Expect it and don’t be afraid to write extra words or cut words to get back on track.
END OF BOOK
When you bog down near the end of a book or a story, it often means you have written past your ending.
I do that all the time on short stories. I’ll be typing along with the sense that the ending should be coming up soon and then I’ll just bog down. Usually I’ll sit there trying to figure out the end before I have the realization to look back a little bit at what I have already typed.
Often, more times than not, the great ending is back a hundred words or so. I wrote it and then just kept typing.
THE ONE-THIRD POINT OF A NOVEL
On novels, almost every writer I know hits a stopping point about one third of the way into writing the book. It does not matter if you are writing into the dark or outlining—this one-third point is a deadly spot for all novelists.
And most beginning writers working at their first novel never make it past this spot. This one-third point stopped me on all my first attempts. On every novel, I still have troubles with it.
The reason I want to mention it in a book on writing into the dark is because this one-third point stop is often blamed on writing into the dark. Blamed on not having an outline.
It has nothing to do with it.
Nothing.
Here is basically what happens:
As writers, we are all excited as we get started into a novel. The characters are fun and new, the promise of the novel is like a shining star, the words are all golden, the story flowing like a perfect stream, everything is just powering along.

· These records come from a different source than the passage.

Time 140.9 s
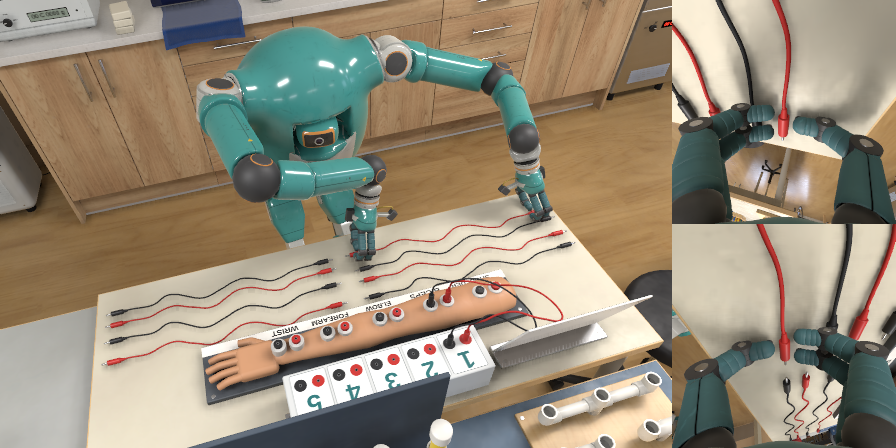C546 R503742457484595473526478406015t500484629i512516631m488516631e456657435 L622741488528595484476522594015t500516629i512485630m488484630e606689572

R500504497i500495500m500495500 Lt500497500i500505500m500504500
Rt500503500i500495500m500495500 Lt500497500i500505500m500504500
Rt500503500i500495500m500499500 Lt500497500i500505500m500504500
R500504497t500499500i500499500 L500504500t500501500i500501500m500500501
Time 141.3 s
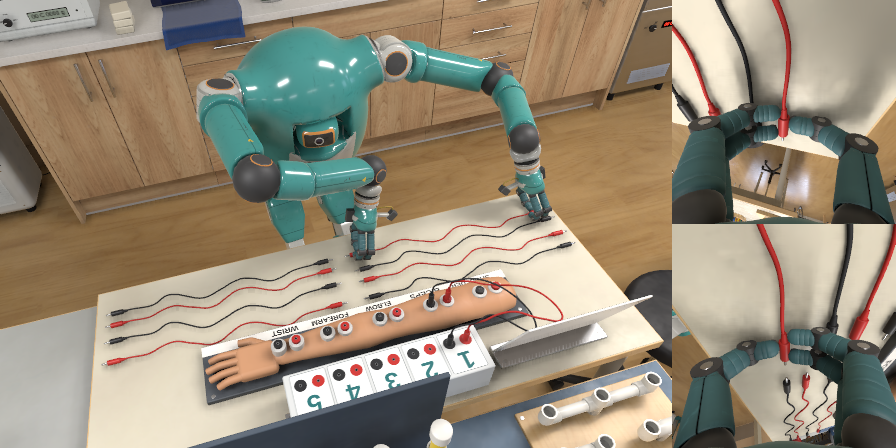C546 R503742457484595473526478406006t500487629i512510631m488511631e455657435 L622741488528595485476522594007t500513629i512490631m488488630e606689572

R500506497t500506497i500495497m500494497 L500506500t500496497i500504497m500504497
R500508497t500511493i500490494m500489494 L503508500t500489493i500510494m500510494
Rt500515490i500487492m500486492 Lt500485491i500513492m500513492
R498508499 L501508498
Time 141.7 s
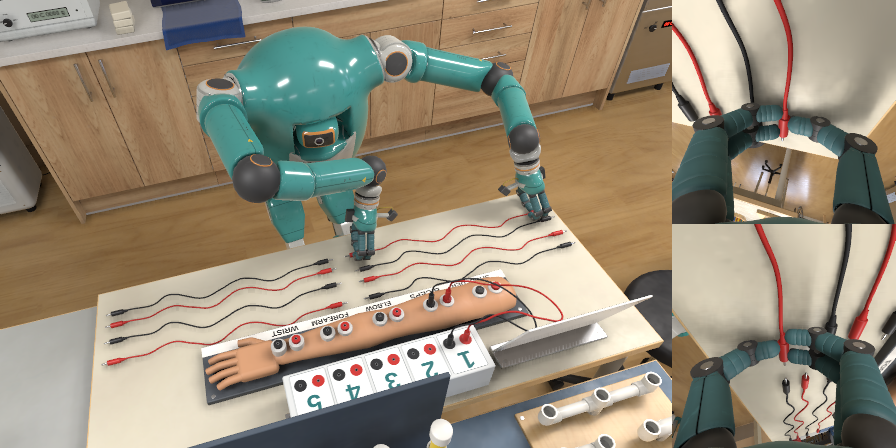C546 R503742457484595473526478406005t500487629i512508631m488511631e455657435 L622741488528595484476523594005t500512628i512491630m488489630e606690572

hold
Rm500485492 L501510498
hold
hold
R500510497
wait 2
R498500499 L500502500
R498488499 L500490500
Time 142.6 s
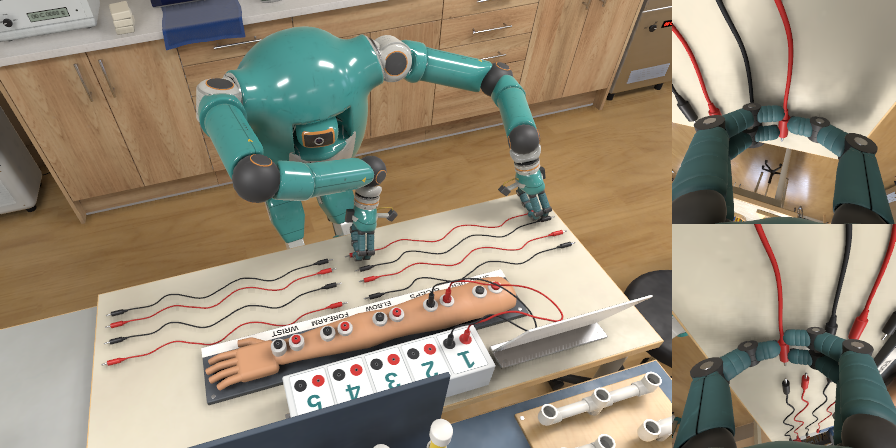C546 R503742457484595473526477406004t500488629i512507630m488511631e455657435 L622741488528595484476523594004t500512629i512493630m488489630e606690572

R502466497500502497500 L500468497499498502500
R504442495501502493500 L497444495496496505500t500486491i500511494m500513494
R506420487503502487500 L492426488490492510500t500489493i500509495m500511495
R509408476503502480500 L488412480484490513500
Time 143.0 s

Then you hit that one-third spot.
Suddenly, your critical voice comes roaring in. And it’s loud. Damn loud.
Everything you have written, all those golden words, suddenly look like crap. The middle boring part of the book is ahead, or if you are writing into the dark, the fear of not knowing what is next rears up and becomes a monster.
And then the critical voice hits you with the thought, “This book is so bad, so much work to finish, what’s the point?”
That’s the end of the book. It goes into the unfinished file with a promise to yourself you’ll come back to it, but of course you never do.
Critical voice has killed the book dead.
Critical voice: 1. Writer: 0.
There have been some amazing articles written by professional writers about this spot in a novel. It really is a deadly spot.
So how do you get through it?
There is only one way.
Suck it up and write the next sentence.
And then the next.
You must be aware that this stopping point in a book is part of the process and you can’t let the critical voice in the door to kill it.
There are no easy solutions.
And sucking it up is not an easy solution.
Just keep writing, shove the critical voice down into the corner again, believe there will be value in your work, and stay inside the character’s heads and keep writing.
Do not let yourself make any stupid promises to yourself. You are still writing the book, period.
Don’t get sloppy because the writing suddenly got difficult.
Just stay with the characters and stay in their heads and write the next sentence.
Trust your process.
Eventually, the excitement will return and you’ll find the end and be very glad you kept going.